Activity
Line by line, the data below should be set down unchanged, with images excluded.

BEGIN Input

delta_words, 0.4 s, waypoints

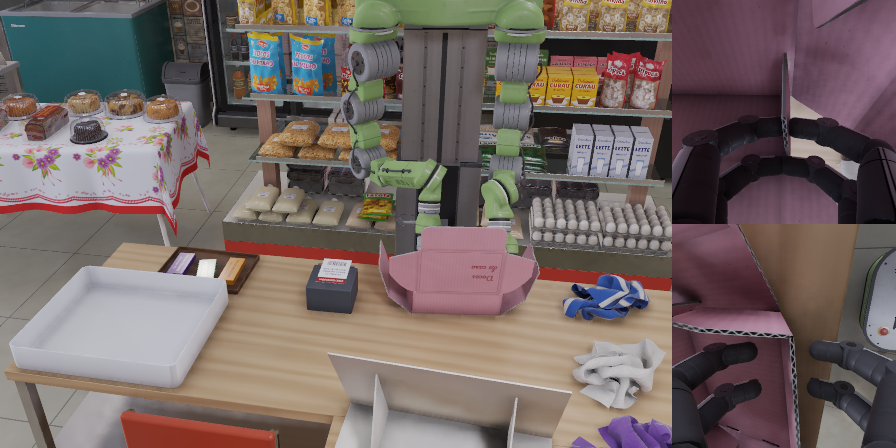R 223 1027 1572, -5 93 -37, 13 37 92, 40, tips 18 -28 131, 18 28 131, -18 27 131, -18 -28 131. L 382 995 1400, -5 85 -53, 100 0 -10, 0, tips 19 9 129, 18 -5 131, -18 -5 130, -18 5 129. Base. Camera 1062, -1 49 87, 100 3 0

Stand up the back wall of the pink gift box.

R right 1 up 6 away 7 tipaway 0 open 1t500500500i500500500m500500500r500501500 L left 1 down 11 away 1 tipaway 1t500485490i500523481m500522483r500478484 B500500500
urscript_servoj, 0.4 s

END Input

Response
delta_words, 0.4 s, waypoints

R 223 1027 1572, -5 93 -37, 13 37 92, 40, tips 18 -28 131, 18 28 131, -18 27 131, -18 -28 131. L 382 995 1400, -5 85 -53, 100 0 -10, 0, tips 19 9 129, 18 -5 131, -18 -5 130, -18 5 129. Base. Camera 1062, -1 49 87, 100 3 0

Stand up the back wall of the pink gift box.

R right 1 up 6 away 7 tipaway 0 open 1t500500500i500500500m500500500r500501500 L left 1 down 11 away 1 tipaway 1t500485490i500523481m500522483r500478484 B500500500
urscript_servoj, 0.4 s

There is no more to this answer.